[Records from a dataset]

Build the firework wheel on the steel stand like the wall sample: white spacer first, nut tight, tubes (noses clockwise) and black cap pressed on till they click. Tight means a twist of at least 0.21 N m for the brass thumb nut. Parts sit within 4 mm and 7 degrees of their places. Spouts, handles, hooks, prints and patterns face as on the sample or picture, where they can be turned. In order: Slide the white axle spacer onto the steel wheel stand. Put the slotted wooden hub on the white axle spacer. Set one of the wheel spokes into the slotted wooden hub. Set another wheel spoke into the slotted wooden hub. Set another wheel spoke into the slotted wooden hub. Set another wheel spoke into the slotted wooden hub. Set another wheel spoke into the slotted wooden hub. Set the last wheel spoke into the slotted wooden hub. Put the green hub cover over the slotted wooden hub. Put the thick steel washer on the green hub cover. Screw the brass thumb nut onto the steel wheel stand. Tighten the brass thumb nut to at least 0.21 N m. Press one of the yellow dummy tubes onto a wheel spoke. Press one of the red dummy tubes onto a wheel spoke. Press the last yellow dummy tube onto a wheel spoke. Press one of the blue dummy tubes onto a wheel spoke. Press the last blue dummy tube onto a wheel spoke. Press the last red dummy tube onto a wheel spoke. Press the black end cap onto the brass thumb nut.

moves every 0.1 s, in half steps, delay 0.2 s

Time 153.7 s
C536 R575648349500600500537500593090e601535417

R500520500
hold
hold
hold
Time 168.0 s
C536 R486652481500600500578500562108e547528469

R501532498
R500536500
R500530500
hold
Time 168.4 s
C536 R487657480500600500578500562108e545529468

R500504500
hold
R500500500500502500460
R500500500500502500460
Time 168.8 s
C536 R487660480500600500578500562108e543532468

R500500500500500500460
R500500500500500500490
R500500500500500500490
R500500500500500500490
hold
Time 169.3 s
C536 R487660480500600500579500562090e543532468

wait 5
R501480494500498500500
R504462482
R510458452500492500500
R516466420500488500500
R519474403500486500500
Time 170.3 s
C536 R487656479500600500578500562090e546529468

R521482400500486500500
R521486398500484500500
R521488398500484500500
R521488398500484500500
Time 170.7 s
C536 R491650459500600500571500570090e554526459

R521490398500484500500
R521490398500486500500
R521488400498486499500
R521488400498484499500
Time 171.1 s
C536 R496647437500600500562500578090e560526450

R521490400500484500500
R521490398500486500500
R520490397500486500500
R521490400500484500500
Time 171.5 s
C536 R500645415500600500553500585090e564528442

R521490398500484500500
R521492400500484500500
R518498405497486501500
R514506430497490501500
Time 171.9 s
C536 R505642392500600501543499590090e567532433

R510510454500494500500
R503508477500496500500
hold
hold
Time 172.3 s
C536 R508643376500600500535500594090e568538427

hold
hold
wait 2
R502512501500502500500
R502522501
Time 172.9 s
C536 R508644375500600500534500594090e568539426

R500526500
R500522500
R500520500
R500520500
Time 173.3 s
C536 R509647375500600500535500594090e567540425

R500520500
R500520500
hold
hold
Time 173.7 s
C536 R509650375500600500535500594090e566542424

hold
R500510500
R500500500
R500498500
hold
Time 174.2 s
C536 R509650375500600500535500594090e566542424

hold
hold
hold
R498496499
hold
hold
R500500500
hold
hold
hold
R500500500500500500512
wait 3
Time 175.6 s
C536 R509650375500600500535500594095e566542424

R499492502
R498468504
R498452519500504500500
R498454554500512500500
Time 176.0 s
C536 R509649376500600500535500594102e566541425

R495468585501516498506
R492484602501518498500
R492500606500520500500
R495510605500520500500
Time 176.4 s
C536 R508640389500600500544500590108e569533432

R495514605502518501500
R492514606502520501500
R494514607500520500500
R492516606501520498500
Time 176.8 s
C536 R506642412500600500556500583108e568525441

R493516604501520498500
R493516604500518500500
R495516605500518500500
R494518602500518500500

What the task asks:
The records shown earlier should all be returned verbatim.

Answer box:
Build the firework wheel on the steel stand like the wall sample: white spacer first, nut tight, tubes (noses clockwise) and black cap pressed on till they click. Tight means a twist of at least 0.21 N m for the brass thumb nut. Parts sit within 4 mm and 7 degrees of their places. Spouts, handles, hooks, prints and patterns face as on the sample or picture, where they can be turned. In order: Slide the white axle spacer onto the steel wheel stand. Put the slotted wooden hub on the white axle spacer. Set one of the wheel spokes into the slotted wooden hub. Set another wheel spoke into the slotted wooden hub. Set another wheel spoke into the slotted wooden hub. Set another wheel spoke into the slotted wooden hub. Set another wheel spoke into the slotted wooden hub. Set the last wheel spoke into the slotted wooden hub. Put the green hub cover over the slotted wooden hub. Put the thick steel washer on the green hub cover. Screw the brass thumb nut onto the steel wheel stand. Tighten the brass thumb nut to at least 0.21 N m. Press one of the yellow dummy tubes onto a wheel spoke. Press one of the red dummy tubes onto a wheel spoke. Press the last yellow dummy tube onto a wheel spoke. Press one of the blue dummy tubes onto a wheel spoke. Press the last blue dummy tube onto a wheel spoke. Press the last red dummy tube onto a wheel spoke. Press the black end cap onto the brass thumb nut.

moves every 0.1 s, in half steps, delay 0.2 s

Time 153.7 s
C536 R575648349500600500537500593090e601535417

R500520500
hold
hold
hold
Time 168.0 s
C536 R486652481500600500578500562108e547528469

R501532498
R500536500
R500530500
hold
Time 168.4 s
C536 R487657480500600500578500562108e545529468

R500504500
hold
R500500500500502500460
R500500500500502500460
Time 168.8 s
C536 R487660480500600500578500562108e543532468

R500500500500500500460
R500500500500500500490
R500500500500500500490
R500500500500500500490
hold
Time 169.3 s
C536 R487660480500600500579500562090e543532468

wait 5
R501480494500498500500
R504462482
R510458452500492500500
R516466420500488500500
R519474403500486500500
Time 170.3 s
C536 R487656479500600500578500562090e546529468

R521482400500486500500
R521486398500484500500
R521488398500484500500
R521488398500484500500
Time 170.7 s
C536 R491650459500600500571500570090e554526459

R521490398500484500500
R521490398500486500500
R521488400498486499500
R521488400498484499500
Time 171.1 s
C536 R496647437500600500562500578090e560526450

R521490400500484500500
R521490398500486500500
R520490397500486500500
R521490400500484500500
Time 171.5 s
C536 R500645415500600500553500585090e564528442

R521490398500484500500
R521492400500484500500
R518498405497486501500
R514506430497490501500
Time 171.9 s
C536 R505642392500600501543499590090e567532433

R510510454500494500500
R503508477500496500500
hold
hold
Time 172.3 s
C536 R508643376500600500535500594090e568538427

hold
hold
wait 2
R502512501500502500500
R502522501
Time 172.9 s
C536 R508644375500600500534500594090e568539426

R500526500
R500522500
R500520500
R500520500
Time 173.3 s
C536 R509647375500600500535500594090e567540425

R500520500
R500520500
hold
hold
Time 173.7 s
C536 R509650375500600500535500594090e566542424

hold
R500510500
R500500500
R500498500
hold
Time 174.2 s
C536 R509650375500600500535500594090e566542424

hold
hold
hold
R498496499
hold
hold
R500500500
hold
hold
hold
R500500500500500500512
wait 3
Time 175.6 s
C536 R509650375500600500535500594095e566542424

R499492502
R498468504
R498452519500504500500
R498454554500512500500
Time 176.0 s
C536 R509649376500600500535500594102e566541425

R495468585501516498506
R492484602501518498500
R492500606500520500500
R495510605500520500500
Time 176.4 s
C536 R508640389500600500544500590108e569533432

R495514605502518501500
R492514606502520501500
R494514607500520500500
R492516606501520498500
Time 176.8 s
C536 R506642412500600500556500583108e568525441

R493516604501520498500
R493516604500518500500
R495516605500518500500
R494518602500518500500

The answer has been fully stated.